What’s the difference between a rookie and a vet? A lot, but mainly it’s how each approaches their day. Although good technique and stamina goes a long way in tree-planting, it’s of critical importance not to spend every waking moment telling yourself how much you #%^@ing hate your job and your life.

Day after storm for the Rookie:

I woke at 4:30 a.m. to darkness and zero degree hail, and three dogs tearing at the seams of my tent. I exited my tent, cursed the dogs, cursed life, and went to dry my clothes, which were drenched from a combination of last night’s rain and my tent’s structural instability in the face of a storm. I spent an hour huddled with my long underwear, work shirt, socks and boots next to a woodstove which took ten agonizing minutes to light and did little more than give false hope of real warmth. I then ate breakfast, made myself a Nutella sandwich for lunch, poured myself a canteen of yellowish-brown water, and spent the next eight hours freezing and vomiting on a clear-cut swamp 200 kilometers from the nearest town, earning the same wage as I would have back in the city.

On the way home we stopped our bus twice; once for a mother black bear and her cub crossing the road, and once so a quarter of our staff could smoke up. It made us thirty minutes late getting back to camp, which was terrible for me because I had to shit so badly. Arriving at camp, I shit, bolted to my tent, threw on the warmest/driest clothes I had left, and trembled in my sleeping bag until the dinner horn went. I ate dinner, sat around a campfire until the mosquitoes got really bad, and went to sleep knowing my tent would probably collapse again that night. I hate my life.

Day after storm for the Vet:

I woke at 4:30 a.m. to darkness and zero degree hail, and three dogs tearing at the seams of my tent. I ran outside in my underwear, picked the yelping sons-of-bitches up, opened their owner’s tent, and threw all three of them in. I took a moment to savor the curses rising from the tent, but I was freezing my ass off, and because my tent had collapsed due to last night’s storm (fuck you Coleman/Canadian Tire), all of my clothes were soaked. I tied them around the muffler of our bus (which, when they warm the bus in the morning, has the same effect as taking clothes directly out of a dryer). I crawled back in my sleeping bag, ignoring the fact that my hands were blue. My alarm went off at 6. I bolted into the mess tent, grabbing as much GORP as I could get away with, crammed my mouth full of sausage, bacon, and yogurt with granola, made a lunch consisting of 4 sandwiches, carrot sticks, brownies, cookies, two apples and a pear, and ran back into bed. 6:55 my alarm went off again. I ran out, untied my clothes (burning myself slightly), dressed, grabbed my gear, and hopped on the bus.

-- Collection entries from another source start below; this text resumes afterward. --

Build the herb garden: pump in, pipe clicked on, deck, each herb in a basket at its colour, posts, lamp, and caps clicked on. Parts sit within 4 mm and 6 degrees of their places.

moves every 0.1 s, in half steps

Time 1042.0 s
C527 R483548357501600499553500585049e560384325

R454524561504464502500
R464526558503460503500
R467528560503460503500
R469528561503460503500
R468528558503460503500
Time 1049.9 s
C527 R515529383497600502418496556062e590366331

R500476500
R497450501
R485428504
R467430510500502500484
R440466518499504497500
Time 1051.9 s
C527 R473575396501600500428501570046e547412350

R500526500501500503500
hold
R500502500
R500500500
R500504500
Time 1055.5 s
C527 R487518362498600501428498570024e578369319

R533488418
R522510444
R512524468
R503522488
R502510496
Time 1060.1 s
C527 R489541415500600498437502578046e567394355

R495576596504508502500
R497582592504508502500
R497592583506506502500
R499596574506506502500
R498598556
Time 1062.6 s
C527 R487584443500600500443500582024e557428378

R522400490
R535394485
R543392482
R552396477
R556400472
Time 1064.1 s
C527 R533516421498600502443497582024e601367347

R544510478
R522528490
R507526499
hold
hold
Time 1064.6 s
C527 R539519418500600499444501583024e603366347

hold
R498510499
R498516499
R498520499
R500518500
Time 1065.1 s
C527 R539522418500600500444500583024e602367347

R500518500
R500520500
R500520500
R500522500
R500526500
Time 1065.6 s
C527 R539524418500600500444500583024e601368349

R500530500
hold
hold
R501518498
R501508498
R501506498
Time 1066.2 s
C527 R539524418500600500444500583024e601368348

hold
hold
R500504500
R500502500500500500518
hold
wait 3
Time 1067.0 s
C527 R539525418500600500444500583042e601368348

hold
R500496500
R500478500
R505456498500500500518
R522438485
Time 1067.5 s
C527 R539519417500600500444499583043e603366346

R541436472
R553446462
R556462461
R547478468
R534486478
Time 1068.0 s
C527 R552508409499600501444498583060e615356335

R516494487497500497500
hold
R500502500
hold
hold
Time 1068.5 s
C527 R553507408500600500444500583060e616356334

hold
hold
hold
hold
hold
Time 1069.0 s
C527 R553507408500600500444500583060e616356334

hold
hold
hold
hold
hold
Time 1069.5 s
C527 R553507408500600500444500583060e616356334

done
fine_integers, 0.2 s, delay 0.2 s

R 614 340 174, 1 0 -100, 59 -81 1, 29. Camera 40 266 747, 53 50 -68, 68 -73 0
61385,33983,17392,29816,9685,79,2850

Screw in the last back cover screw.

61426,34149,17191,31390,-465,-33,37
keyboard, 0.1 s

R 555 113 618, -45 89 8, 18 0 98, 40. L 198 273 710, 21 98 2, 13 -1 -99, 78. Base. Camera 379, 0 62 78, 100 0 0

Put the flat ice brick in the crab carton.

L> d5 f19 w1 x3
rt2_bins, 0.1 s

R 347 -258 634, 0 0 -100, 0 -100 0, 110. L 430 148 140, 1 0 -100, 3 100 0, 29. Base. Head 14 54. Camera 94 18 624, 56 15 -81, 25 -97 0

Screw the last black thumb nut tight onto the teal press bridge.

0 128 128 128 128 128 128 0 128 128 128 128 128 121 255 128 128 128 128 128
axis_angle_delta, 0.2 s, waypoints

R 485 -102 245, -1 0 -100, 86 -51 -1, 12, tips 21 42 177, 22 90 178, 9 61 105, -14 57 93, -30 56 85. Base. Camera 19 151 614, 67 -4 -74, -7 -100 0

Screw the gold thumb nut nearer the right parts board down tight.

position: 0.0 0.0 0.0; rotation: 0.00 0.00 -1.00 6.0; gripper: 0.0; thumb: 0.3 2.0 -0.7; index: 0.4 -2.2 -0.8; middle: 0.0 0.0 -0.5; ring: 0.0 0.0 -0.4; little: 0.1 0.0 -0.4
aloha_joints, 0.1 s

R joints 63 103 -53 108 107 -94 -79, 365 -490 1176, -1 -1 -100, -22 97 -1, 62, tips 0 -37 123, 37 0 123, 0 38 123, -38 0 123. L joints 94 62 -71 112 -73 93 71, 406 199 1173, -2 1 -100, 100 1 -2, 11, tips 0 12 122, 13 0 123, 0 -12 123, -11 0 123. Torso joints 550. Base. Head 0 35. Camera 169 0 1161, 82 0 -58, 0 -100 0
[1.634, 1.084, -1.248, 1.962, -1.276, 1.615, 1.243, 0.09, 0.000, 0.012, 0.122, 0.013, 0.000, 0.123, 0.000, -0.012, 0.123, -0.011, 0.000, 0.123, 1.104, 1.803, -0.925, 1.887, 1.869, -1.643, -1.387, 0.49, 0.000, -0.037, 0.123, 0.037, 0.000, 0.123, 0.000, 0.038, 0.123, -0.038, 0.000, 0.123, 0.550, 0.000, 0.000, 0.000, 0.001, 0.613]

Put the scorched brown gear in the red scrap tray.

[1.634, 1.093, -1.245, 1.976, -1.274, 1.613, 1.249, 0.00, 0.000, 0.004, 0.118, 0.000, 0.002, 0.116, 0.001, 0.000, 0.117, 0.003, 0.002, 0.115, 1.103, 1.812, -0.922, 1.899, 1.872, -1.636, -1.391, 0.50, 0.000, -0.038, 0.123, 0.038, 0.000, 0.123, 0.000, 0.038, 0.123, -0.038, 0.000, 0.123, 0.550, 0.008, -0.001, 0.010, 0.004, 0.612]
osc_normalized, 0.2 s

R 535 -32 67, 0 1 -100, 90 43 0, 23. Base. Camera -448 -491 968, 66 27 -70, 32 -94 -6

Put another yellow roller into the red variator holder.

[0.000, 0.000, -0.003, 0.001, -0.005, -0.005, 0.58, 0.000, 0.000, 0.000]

While most people struggled with rain-gear (it was pouring), I said fuck it, planted in my long underwear and .99 cent “MC Hammer: Please Hammer Don’t Hurt “Em” Value Village sweatshirt, and put in 3500 by day’s end. Driving home I popped a quick squat off the side of the road, thanking God someone had some leftover TP. At camp I bolted to the mess tent while everyone else made for the shitters, made some killer hot chocolate, threw a football around for a while, and then had thirds at dinner. I played some poker, smoked a little, and crashed, looking forward to tomorrow and then day off, $300 richer from last night.